The record states that Ms. Sonya was suspended for selling pins saying
that “vegan sucks” at the ALDC market. The school suspended her based
on the election laws they instated to prevent bullying and other disruptions
due to or relating to the election.
It is clear to notice two distinct facts that the slater representatives will
make: 1st, that the pins were related to the election, and 2nd, that they
were sold on school grounds. Both of these statements are entirely false.

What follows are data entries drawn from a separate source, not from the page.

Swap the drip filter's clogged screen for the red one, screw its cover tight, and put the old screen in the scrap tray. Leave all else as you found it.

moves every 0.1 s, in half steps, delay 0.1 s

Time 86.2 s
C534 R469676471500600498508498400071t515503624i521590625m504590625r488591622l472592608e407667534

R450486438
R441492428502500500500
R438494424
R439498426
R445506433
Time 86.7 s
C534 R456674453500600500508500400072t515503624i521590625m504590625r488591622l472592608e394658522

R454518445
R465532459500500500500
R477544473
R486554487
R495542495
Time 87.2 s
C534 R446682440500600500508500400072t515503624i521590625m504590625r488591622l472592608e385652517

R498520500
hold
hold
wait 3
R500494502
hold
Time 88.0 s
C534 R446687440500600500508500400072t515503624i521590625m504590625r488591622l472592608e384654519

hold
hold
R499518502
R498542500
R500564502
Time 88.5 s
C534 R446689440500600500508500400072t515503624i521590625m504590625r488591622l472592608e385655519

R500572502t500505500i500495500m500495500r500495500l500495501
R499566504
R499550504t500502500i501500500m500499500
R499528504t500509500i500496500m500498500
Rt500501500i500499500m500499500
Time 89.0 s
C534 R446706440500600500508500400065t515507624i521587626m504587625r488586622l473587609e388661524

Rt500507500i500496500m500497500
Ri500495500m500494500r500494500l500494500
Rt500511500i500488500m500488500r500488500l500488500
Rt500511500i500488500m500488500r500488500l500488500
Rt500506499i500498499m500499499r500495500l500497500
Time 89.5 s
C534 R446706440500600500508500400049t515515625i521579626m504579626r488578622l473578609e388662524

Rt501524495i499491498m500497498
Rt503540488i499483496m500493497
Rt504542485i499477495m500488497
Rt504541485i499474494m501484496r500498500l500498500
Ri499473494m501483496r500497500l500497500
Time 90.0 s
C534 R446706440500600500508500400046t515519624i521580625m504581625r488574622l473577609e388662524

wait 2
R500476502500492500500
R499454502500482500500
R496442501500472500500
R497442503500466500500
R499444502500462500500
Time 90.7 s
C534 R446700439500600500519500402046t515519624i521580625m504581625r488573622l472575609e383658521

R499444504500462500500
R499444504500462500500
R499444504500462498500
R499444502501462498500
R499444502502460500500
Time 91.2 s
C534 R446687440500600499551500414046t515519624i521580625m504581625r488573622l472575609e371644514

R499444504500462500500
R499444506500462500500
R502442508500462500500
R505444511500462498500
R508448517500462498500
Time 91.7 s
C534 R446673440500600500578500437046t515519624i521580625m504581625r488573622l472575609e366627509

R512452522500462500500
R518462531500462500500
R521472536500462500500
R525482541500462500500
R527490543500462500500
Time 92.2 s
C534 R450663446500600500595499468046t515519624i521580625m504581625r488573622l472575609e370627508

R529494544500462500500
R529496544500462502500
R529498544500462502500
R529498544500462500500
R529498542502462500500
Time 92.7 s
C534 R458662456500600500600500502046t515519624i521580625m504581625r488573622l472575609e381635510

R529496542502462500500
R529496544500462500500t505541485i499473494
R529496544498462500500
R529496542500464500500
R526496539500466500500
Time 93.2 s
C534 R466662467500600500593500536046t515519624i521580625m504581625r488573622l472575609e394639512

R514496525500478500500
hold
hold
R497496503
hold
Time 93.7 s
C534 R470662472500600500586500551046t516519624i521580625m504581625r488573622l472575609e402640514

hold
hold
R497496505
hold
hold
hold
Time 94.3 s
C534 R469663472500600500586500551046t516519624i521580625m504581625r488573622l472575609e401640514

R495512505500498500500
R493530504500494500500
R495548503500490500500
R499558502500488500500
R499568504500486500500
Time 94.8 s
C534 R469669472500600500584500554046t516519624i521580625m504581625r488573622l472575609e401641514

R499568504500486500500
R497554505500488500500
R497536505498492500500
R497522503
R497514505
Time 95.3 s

Ms. Sonya sold the pins at the ALDC market; though the market did have
teachers present, it isn’t considered a part of the school. The market isn’t a
part of the school, so the school couldn’t say that the statements would
cause a school disruption at the time. The respondent will also attempt to
say that the pins were related to the election. However, there is no
reasonable proof to establish this as a fact or even enough to disperse
reasonable doubt. Sonya stated that she “ that the pins were meant to
support dillions campaign secretly”. This statement, first of all, is hearsay;
the statement was added to evidence and can’t be provided as proof of a
connection to the election law. But assuming this statement isn’t hearsay, it
can’t be used to prove it relates to the election as it occurs outside of
school. The Supreme Court ruling in Mahoney v. Bl protects students'
freedom of speech outside school. This case even protects crass and
crude language so long as there isn’t a reasonable disruption; this includes
inside the school, as ruled in Tinker.
Tinker established the idea of causing significant disruption. The pin
stating that “vegans suck” can’t be used by the school as a justification by
stating potential harm as the pins were too broad and couldn’t be tied back
to any particular candidate besides one. Making any broad statement could
affect any students who could be candidates. I could make a statement
saying that short people suck; this statement could potentially not be
election-related but can still refer to someone running for election. The
broadness of the statement in the pins can't reasonably justify the
statement that it was meant to target Evelyn. The school attempted to
suspend Sonya to curb students' free speech rights under the guise of a
reasonable fear for students' safety. It is straightforward to state that
Sonya’s statement, though even if considered directed towards vegans,
would be protected under Mahoney. The language occurred outside of
school, as the sister code of conduct discussing “outside election forms”
could be considered a violation of the First Amendment, which would
directly limit students' freedom of speech outside the school body.

I implore the court to overturn the previous court’s decision, as it is clear


that Slater violated Ms. Sonya’s First Amendment rights.